I disturbi della nutrizione e dell’alimentazione (DNA) sono stati al centro della recente seduta della commissione Salute dell’Assemblea legislativa. In particolare, il vertiginoso aumento dei casi: una crescita epidemiologica senza precedenti. Sono 2008 le persone che nel 2021 hanno fatto riferimento ai Centri di salute mentale (CSM) e alla Neuropsichiatria infantile e dell’adolescenza (NPIA) regionali con disturbi di questo tipo. Il 70% dei casi è in un’età compresa tra i 12 e i 30 anni. L’aumento dei casi per quanto riguarda la neuropsichiatria infantile è del +141% nell’arco degli anni 2013-2020 e del +31% dal 2020 al 2021. Non c’è un altro ambito sanitario che abbia avuto una simile crescita. Inoltre spesso si tratta di casi gravi: nel 2021 i ricoveri sono stati 1248, e il 55% dei ricoveri avviene nella fascia d’età 11-30 anni. Inoltre la prevalenza del genere femminile è fortissima: le ragazze sono il 90%.

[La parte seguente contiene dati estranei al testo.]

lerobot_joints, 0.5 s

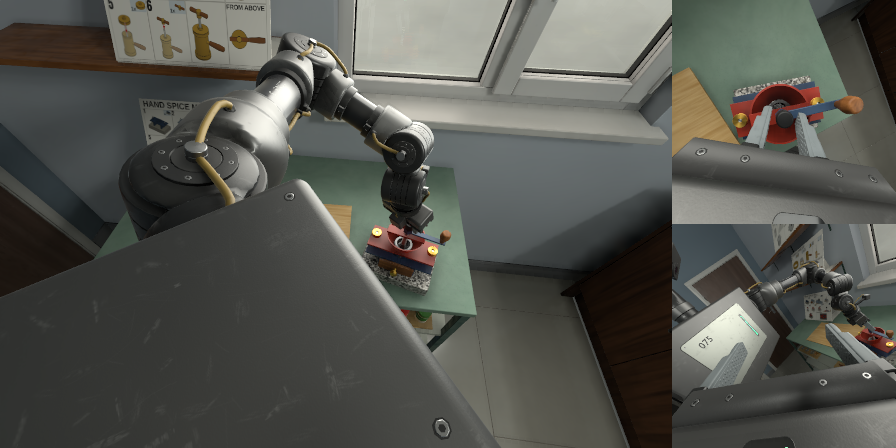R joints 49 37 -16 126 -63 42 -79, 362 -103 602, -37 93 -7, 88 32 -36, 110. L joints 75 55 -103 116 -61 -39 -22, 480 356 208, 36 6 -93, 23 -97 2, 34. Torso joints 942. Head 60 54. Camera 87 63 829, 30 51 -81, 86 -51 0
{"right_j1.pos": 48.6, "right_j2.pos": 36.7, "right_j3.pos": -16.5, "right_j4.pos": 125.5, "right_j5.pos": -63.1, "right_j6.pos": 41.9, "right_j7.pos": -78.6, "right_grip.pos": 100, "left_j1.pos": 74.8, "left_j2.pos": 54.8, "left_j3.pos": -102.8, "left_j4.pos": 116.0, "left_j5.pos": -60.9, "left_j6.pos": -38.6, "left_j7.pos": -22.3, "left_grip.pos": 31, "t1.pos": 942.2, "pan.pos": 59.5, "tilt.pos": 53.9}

Sono dati allarmanti che aiutano a capire l’entità del problema. I disturbi della nutrizione e dell’alimentazione sono, infatti, catalogati fra le patologie mentali severe (severe mental illness è la definizione del DSM-5) e non di rado conducono alla morte. Sono caratterizzati da un comportamento alimentare disfunzionale, un’eccessiva preoccupazione per il peso e un’alterata percezione dell’immagine corporea. E sono patologie complesse, tanto da richiedere un approccio multidisciplinare, che si rivela fondamentale per la prevenzione e la presa in carico. Nella nostra regione esistono già dal 2009 i cosiddetti Percorsi diagnostici terapeutici assistenziali (PDTA, istituiti con delibera di Giunta regionale 1298/2009). Il PDTA agisce contemporaneamente su quattro livelli: 1) luogo di cura appropriato, 2) modello organizzativo multiprofessionale, 3) cartella clinica unica e 4) formazione comune degli operatori. I quattro livelli sono strettamente interconnessi.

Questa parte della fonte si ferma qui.